- Directed by: Vishwa
- Written by: Kamalesh Kumar
- Produced by: A. L. Azhagappan
- Starring: Napoleon; Udhaya; Jaya Seal; Vijayalakshmi;
- Cinematography: Rajarajan
- Edited by: Lancy Mohan
- Music by: Deva
- Release date: 27 July 2001;
- Country: India
- Language: Tamil

= Kalakalappu (2001 film) =

2001 film

Kalakalappu is a 2001 Indian Tamil-language romantic comedy film directed by Vishwa and produced by A. L. Azhagappan. The film stars Napoleon, with Udhaya, Jaya Seal and Vijayalakshmi in supporting roles. It was released on 27 July 2001.

==Plot==
Kuzhandhaivel alias Velu is a rich landlord in Courtallam leading a happy life with his wife Thilaka and daughter Pooja. Thilaka is none other than Velu’s niece. Velu's widowed elder sister (who is also Thilaka's mother) and Thilaka's younger sister Divya also live with them. Divya falls in love with her classmate Karna who is a rich man based out of Chennai. To win Velu's heart, Karna comes to Courtallam and works as a servant in Velu's home. Divya informs the truth about Karna and her love to Thilaka for which she agrees. But she hides this to Velu and waits for the right moment to disclose the truth.

One day, during heavy rain, Thilaka accidentally steps over a wire and passes away due to electric shock. Velu is devastated due to his wife's death. Thilaka's mother proposes to have Velu marry Divya, so that he can start a fresh life for which Velu doesn't agree. However, everyone in the family convinces him. Divya is shocked knowing the wedding plans between her and Velu. Karna calms down Divya.
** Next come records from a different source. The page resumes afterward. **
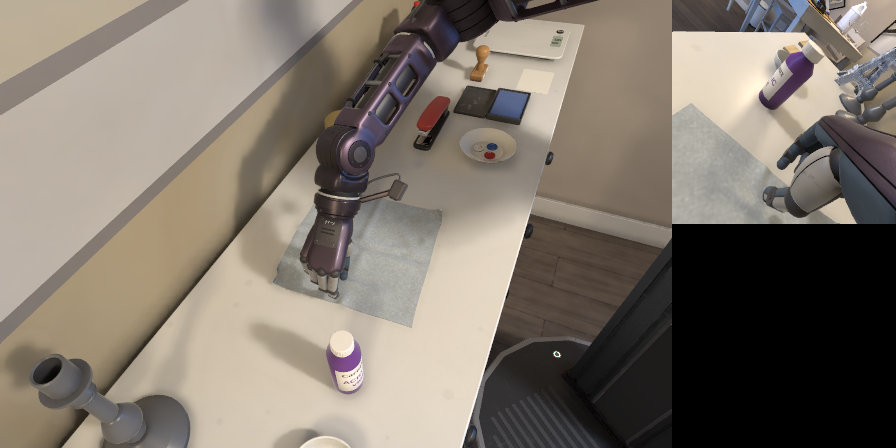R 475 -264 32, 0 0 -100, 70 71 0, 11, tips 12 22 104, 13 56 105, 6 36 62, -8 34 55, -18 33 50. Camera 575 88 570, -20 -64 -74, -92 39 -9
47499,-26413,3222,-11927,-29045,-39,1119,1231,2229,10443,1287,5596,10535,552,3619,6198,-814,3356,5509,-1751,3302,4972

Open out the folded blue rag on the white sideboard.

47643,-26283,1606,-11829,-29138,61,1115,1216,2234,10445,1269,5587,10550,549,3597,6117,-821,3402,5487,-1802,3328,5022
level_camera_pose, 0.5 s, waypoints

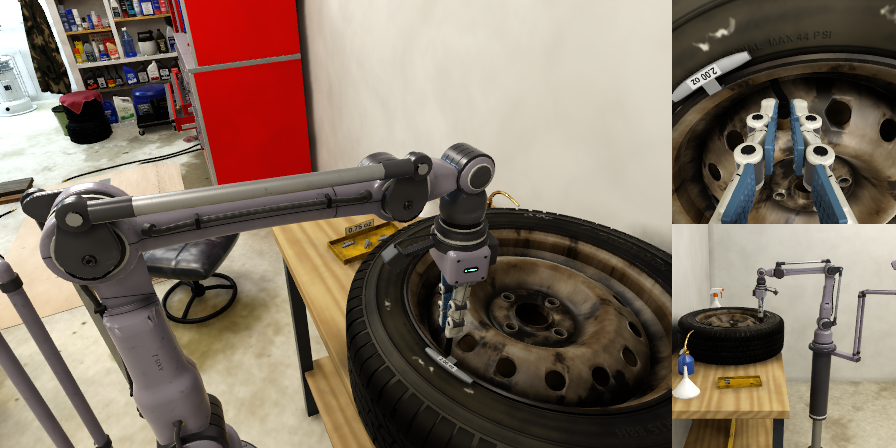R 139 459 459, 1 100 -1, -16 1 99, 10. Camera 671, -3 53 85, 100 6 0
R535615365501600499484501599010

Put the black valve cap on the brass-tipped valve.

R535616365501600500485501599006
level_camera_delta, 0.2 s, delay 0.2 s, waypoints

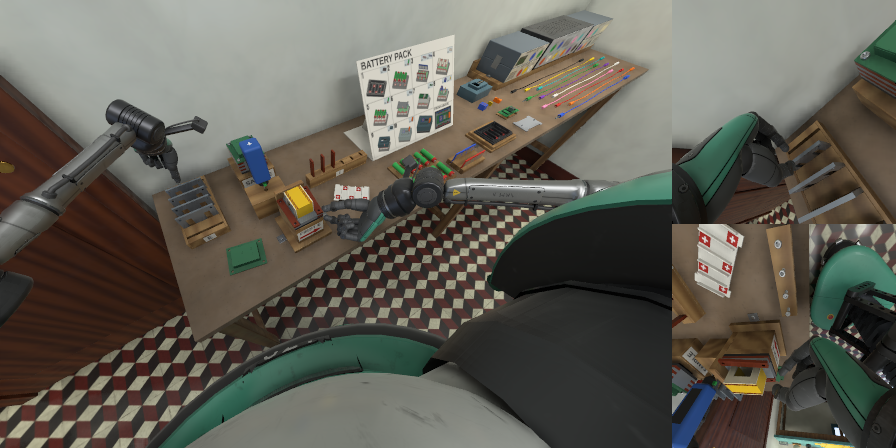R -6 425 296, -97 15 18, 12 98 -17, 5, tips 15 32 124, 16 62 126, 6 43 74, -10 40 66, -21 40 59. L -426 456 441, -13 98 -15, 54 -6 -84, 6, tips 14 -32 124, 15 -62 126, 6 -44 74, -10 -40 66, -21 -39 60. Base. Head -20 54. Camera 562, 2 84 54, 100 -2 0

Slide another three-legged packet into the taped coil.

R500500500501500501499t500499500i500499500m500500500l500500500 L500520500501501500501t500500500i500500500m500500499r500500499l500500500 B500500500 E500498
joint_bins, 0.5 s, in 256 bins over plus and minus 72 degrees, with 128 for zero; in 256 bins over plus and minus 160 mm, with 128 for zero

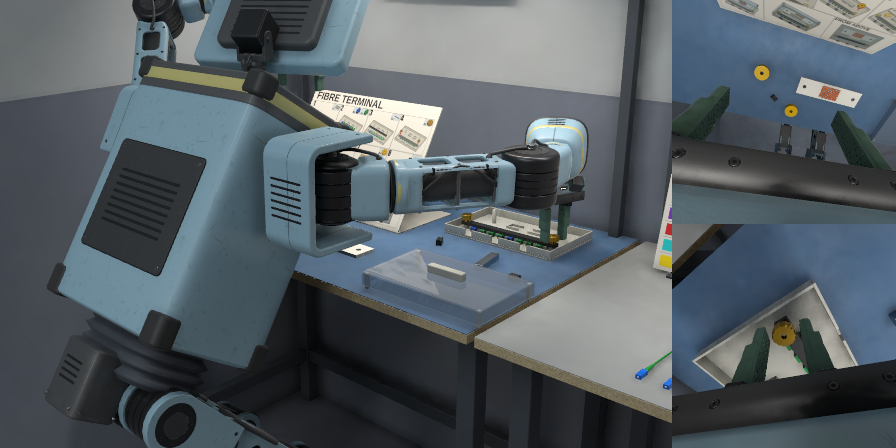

There arrives Mini (Uma) who happens to be the classmate of Karna and Divya. Mini informs Divya that Karna is a womanizer and accuses him of having a relationship with her. Divya doesn't trust Mini, but is surprised to learn that Mini is pregnant. Divya breaks up with Karna and decides to marry Velu itself. Accidentally, Velu learns of the love affair between Karna and Divya following which Divya tells Velu about the real identity of Karna. This infuriates Velu, so he sends his henchmen to retrieve Karna, so that Karna can be married to Mini. Karna refuses to marry Mini for which Velu’s henchmen beat Karna. Now Mini comes to rescue and informs the truth. Actually, Mini is a very good friend of Karna and she is already married to someone else. Karna requested Mini to help him breakup with Divya, so that Divya can marry Velu as per elders' wishes. Everyone understands the good nature of Karna and decides to have him marry Divya. In the end, Karna marries Divya.

==Soundtrack==
The soundtrack was by Deva.

| Song | Singer(s) | Lyrics | Duration |
|---|---|---|---|
| "Amrutha Kadalea" | Naveen, Sushmitha | Na. Muthukumar | 05:18 |
| "Bubblu Bubblu" | Sabesh, Jayalakshmi | Kalidasan | 04:32 |
| "Meesakara Meesakara" | Anuradha Sriram | Kasthuri Raja | 05:08 |
| "Ottava Sinungi" | Krishnaraj, Anuradha Sriram | Pa. Vijay | 04:59 |
| "Pongalukku Vangithanda" | Krishnaraj, S. Sathya | Kalidasan | 04:44 |

== Reception ==
Malini Mannath of Chennai Online wrote that "The film has nothing much going for it. Its weak script and listless narrative style makes viewing it seem a journey longer that it actually is!" Screen appreciated Vishwa's direction and Rajarajan's cinematography but criticised the music as "loud".